Low Supply Pushes Prime Retail Rents Higher
Despite structural shifts in spending habits towards online and more experiences, Orchard prime retail rents bucked the trend and continued to rise in Q3 2019, driven by low supply of prime space and higher footfalls due to rising tourist arrivals.
Orchard prime retail rents reached S$35.64 psf, rising 1.2 per cent quarter-on-quarter in the third quarter of 2019, based on a basket of prime retail malls tracked by Cushman & Wakefield Research. Other City Area rents also rose 0.3 per cent quarter-on-quarter to reach $21.69 psf while suburban rents remained flat at S$31.71 psf.

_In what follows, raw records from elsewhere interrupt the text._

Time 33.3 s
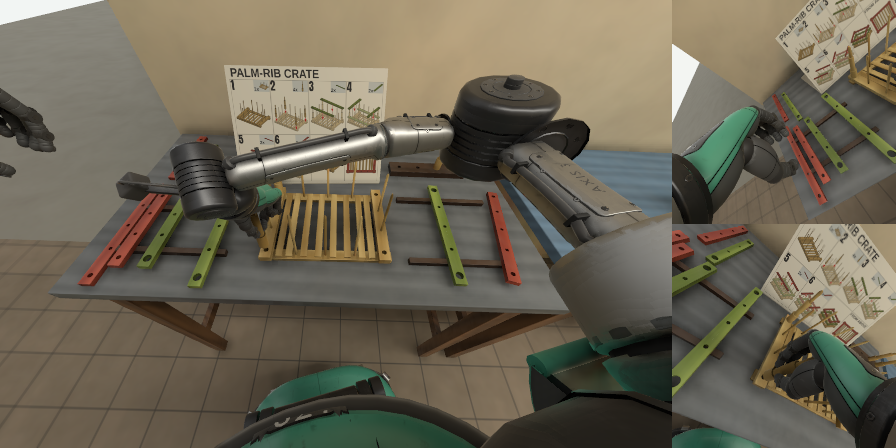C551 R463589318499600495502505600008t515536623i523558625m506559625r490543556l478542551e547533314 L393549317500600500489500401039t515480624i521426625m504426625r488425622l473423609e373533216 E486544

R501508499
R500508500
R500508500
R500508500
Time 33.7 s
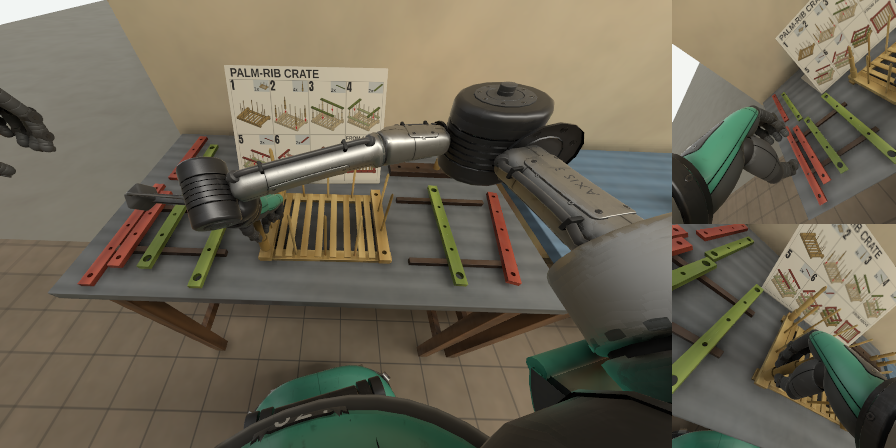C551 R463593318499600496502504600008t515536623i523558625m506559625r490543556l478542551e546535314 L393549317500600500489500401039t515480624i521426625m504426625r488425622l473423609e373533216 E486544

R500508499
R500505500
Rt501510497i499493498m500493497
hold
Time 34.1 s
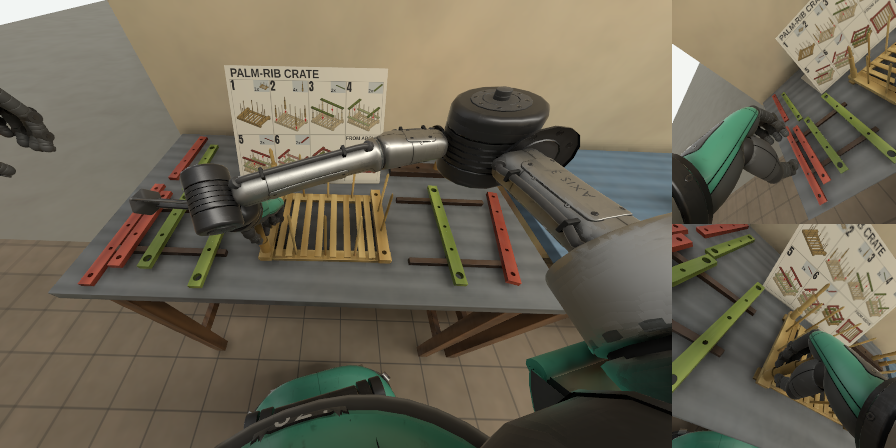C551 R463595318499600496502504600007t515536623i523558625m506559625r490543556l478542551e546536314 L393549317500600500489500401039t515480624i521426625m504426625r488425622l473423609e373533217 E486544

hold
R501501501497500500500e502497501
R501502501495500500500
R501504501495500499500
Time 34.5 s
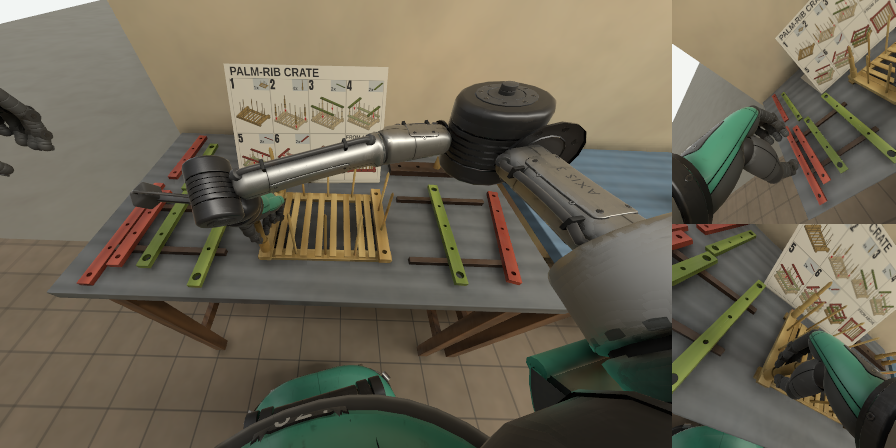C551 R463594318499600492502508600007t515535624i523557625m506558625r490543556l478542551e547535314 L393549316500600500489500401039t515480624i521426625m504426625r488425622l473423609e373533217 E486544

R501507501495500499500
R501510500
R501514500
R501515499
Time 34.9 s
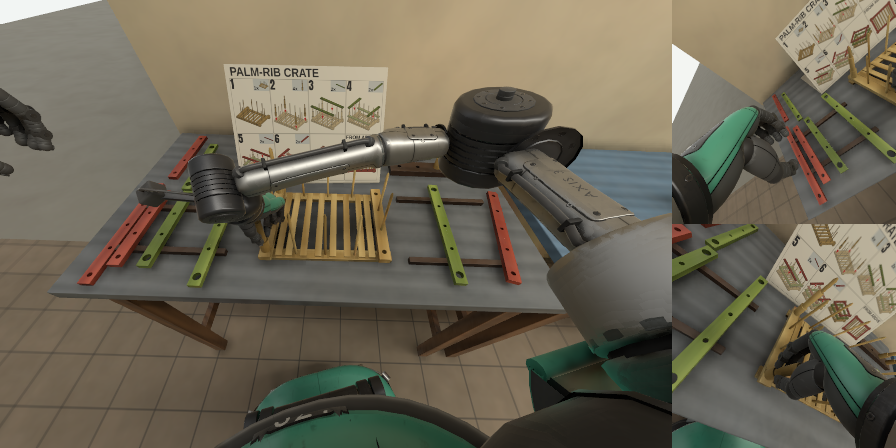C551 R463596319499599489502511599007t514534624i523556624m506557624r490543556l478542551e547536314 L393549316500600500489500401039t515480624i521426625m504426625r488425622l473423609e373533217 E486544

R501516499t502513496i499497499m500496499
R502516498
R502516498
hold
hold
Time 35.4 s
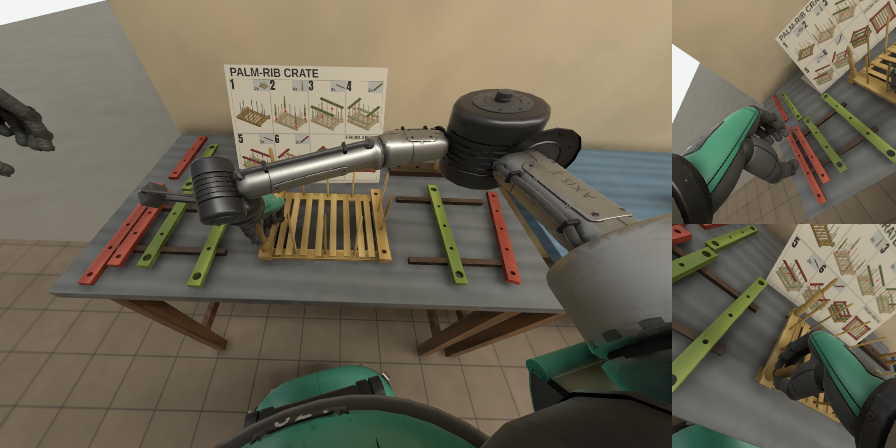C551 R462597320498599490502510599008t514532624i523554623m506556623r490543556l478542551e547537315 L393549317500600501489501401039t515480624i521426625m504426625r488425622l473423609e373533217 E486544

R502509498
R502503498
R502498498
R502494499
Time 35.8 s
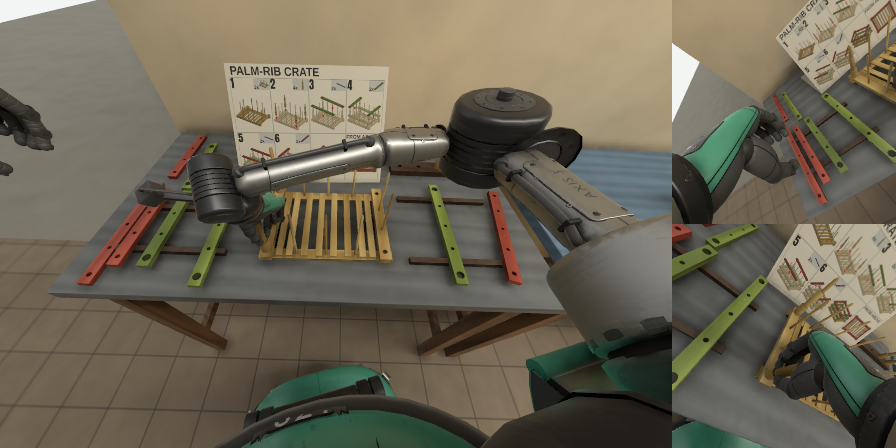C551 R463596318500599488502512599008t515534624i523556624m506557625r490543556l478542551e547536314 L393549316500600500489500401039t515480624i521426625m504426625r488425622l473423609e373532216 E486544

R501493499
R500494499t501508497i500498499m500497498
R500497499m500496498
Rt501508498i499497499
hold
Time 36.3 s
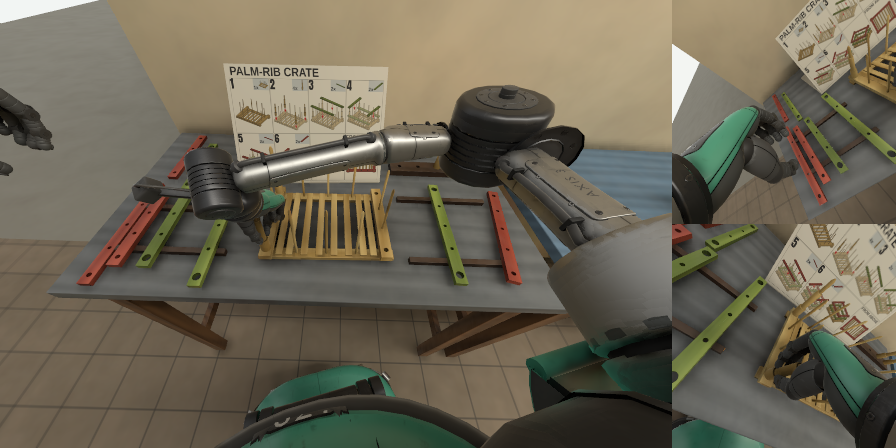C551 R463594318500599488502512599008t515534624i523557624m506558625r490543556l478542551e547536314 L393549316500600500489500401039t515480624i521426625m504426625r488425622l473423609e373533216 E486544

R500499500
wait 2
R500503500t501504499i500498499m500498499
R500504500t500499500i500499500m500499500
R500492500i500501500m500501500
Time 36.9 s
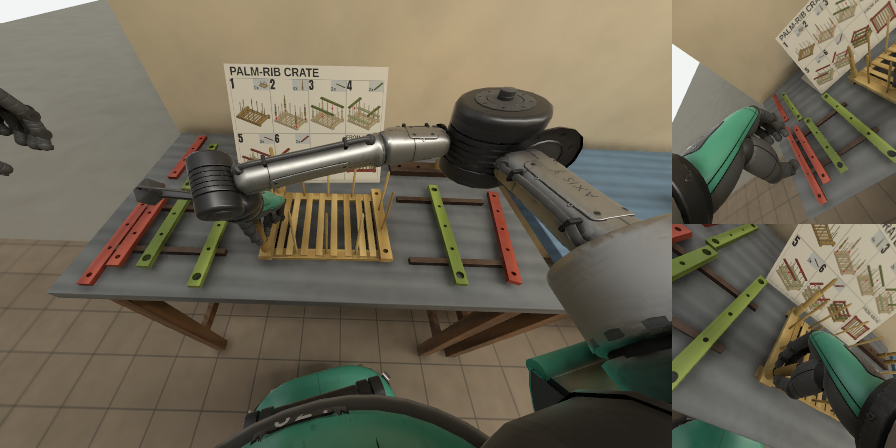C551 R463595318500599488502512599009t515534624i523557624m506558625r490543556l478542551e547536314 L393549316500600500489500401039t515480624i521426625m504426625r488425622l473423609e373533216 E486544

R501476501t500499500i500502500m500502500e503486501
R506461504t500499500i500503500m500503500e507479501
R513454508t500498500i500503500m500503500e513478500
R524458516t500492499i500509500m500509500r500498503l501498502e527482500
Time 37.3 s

Although the macro challenges for brick-and-mortar retail scene remain, Singapore continues to be the destination for international brands to maintain a physical presence given its pre-eminent financial and business hub. Singapore Grand Prix, the annual Formula One night race held in September this year attracted a total of 268,000 fans, the second highest attendance since the inaugural race in 2008. This could possibly give the retail sales figure a boost in Q3 2019.
Athleisure retailers have been expanding steadily in Singapore. For example, Foot Locker, an athleisure footwear retailer took up more than 5,000 sf of space at the newly opened PLQ Mall, their fifth store since opening their first outlet in 2018. JD Sports also recently opened their third store at Funan, taking up 2,788 sf of space. The expansion of athleisure retailers is expected to continue as the athleisure wear market is poised to expand by nine per cent worldwide in 2019. This market is set to outperform the global clothing and footwear market beyond 2023, according to analytics firm GlobalData.
Moving forward, although the appreciable deterioration in the economy and the threat of a recession on the horizon have not resulted a collapse in retail demand to date, many retailers are grappling with high operating environment and declining revenue. Retail landlords should offer greater flexibility to prospective tenants in terms of effective rental rates and shorter-lease terms to minimise vacancy risks.
The underlying demand for retail is still weak in view of the potential downsize risks in the near term. The pace of retail leasing could not be sustained if the expectations between landlords and retailers widen further. Interestingly, large department stores above ground floors in shopping centres are making way for flexible office operators who have the appetite to absorb much space to gain market share.